The Sync method returns me some not found keys, which I think is the expected result since we are writing and reading at almost the same time.
Our test environment is composed by 2 Centos Servers running couchbase 3.0.1, cluster replicated in both servers, default couchbase bucket. Couchbase Java Client 2.0.1
Any input will be really appreciated.
Cheers,
Ivan
Normally, fully asynchronous flows are much quicker than blocking operations, but of course they need to be handled differently. If you have some code to look at, I’m happy to suggest improvements.

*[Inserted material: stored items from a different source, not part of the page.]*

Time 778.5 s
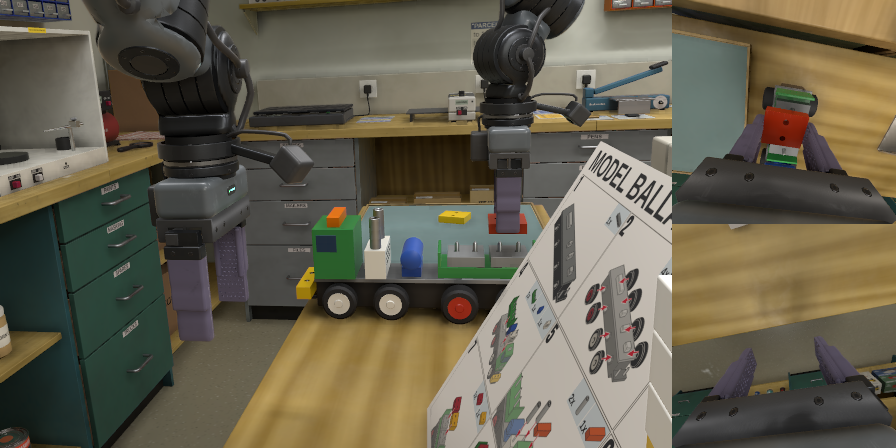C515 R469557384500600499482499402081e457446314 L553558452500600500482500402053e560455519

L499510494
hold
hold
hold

The reason why async flows are much faster is that they allow you for better resource utilization (cpu, IO,…). For one example, see the docs on async batching: http://docs.couchbase.com/developer/java-2.0/documents-bulk.html the same workload one sync and one async much better utilizes the underling resources. We’ve put lots of effort to make this happen, and to some degree you also benefit in a synchronous context when you have a thread pool firing at it.
Looking at the overall architecture of the core module, check out this slide: Building a Reactive Database Driver on the JVM - Speaker Deck There is a RingBuffer sitting right at the beginning of the request flow and allows to decouple the publishers from the consumers, giving us nice batching effects and reduce contention. If you want to learn more about this, read here: Mechanical Sympathy: Smart Batching
Can you share some code that I can run and suggest improvements?
Actually, I looks like you are mixing sync and async calls here (and leaking scope). I think you want it more something like this for storing:
try {
bucket
.async()
.counter("counter", 1)
.flatMap(new Func1<JsonLongDocument, Observable<?>>() {
@Override
public Observable<?> call(JsonLongDocument counterRes) {
String id = "doc" + counterRes.content();
JsonObject jo = JsonObject.empty(); // your data here
return bucket.async().upsert(JsonDocument.create(id, jo));
}
})
.timeout(1, TimeUnit.SECONDS) // don't forget timeout
.toBlocking()
.single();
} catch(Exception ex) {
ex.printStackTrace();
}
Also note on the querying part you are also mixing sync and async which will inevitably get you into race condition and not wanted behavior. I recommend an approach like this (or you can also use latches - see the docs for this). Also note that if you already use GSON you can avoid parsing and using the RawJsonDocument:
Cluster cluster = CouchbaseCluster.create();
final Bucket bucket = cluster.openBucket();
String id = "foo";
final Gson gson = new Gson();
DummyObject result = bucket
.async()
.get(id, RawJsonDocument.class)
.map(new Func1<RawJsonDocument, DummyObject>() {
@Override
public DummyObject call(RawJsonDocument doc) {
return gson.fromJson(doc.content(), DummyObject.class);
}
})
.timeout(1, TimeUnit.SECONDS) // don't forget the timeout
.toBlocking()
.single();
Thanks @daschl.
I was aware of the leaking scope, which is a bad practice of course, but that I “planned” to solve later.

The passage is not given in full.